This article originally appeared on the BeyeNETWORK.
Everyone believes that data warehouses are expensive. We attend conferences and swap stories about multi-terabyte data warehouses and the conclusion that we reach is that data warehouses are expensive. But does it have to be that way? Stated differently, what is the most expensive, consuming part of the data warehouse? What is the largest determining factor for the expense of the data warehouse? You may be surprised at the answer. The answer is that the largest determining factor for the data warehouse is—you!
So how does the designer/architect shape the cost of the data warehouse? The designer/architect has several ways to impact the amount of money spent on the data warehouse.
Consider the choice of methodology. There is one way to dramatically increase the organization’s cost, and that is to choose the wrong development methodology. There are essentially two methodologies for constructing the data warehouse. There is the Ed Yourdon/Tom DeMarco waterfall SDLC methodology and there is the spiral methodology. The classic waterfall methodology—which most people have been taught—is just fine for operational systems where the requirements of the system are known before the system is developed. However, in an environment where the end user operates in a mode of discovery—where requirements ARE NOT KNOWN before development begins—using the classical SDLC is disastrous and costly.
Then, there is the issue of integration and transformation. To build the data warehouse, you need to take raw application data and turn it into corporate data. If your data warehouse is large you will definitely need an ETL tool for this task. The ETL tool will generate the code automatically. Choosing to build this interface manually where there are more than a few programs involved is asking for budgetary woes. Choosing to build a manual ETL interface can be compared to walking into a boxing ring and sticking out your chin.
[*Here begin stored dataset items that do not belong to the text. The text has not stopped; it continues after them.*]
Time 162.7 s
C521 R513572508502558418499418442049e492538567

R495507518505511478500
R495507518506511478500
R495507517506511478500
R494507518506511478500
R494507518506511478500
Another way to spend a lot of money carelessly is to build a data warehouse and then not monitor it. It is amazing how many companies have built large data warehouses and have no idea what takes place in them. They don’t know what data is being used. They don’t know how data is being used. They also don’t know who is using the data. Surprisingly they don’t know what kind of SQL is being generated from their front-end tools. They sit and complain about their ever-expanding hardware bill. They are driving blindfolded and complaining that they are hitting walls. They need to take the blindfold off in order to see what is in front of them.
But perhaps the largest waste of all is in the type of media on which data warehouses are placed. Approximately 99.99 percent of all data warehouses are placed on disk storage. People just assume that the proper storage medium for data warehouses is disk storage. For small- to medium-sized data warehouses, disk storage works just fine. But for large data warehouses, placing all data on disk storage is a really bad idea. This is because, for a large company, the vast majority of data is used infrequently. It is also a bad choice, because a large amount of disk storage is expensive. So large data warehouses placed on disk storage can waste a colossal amount of your budget.
Try this quiz to measure your efficiency. Start yourself with zero points.
- Did I use a spiral development methodology? If yes, add 15 points.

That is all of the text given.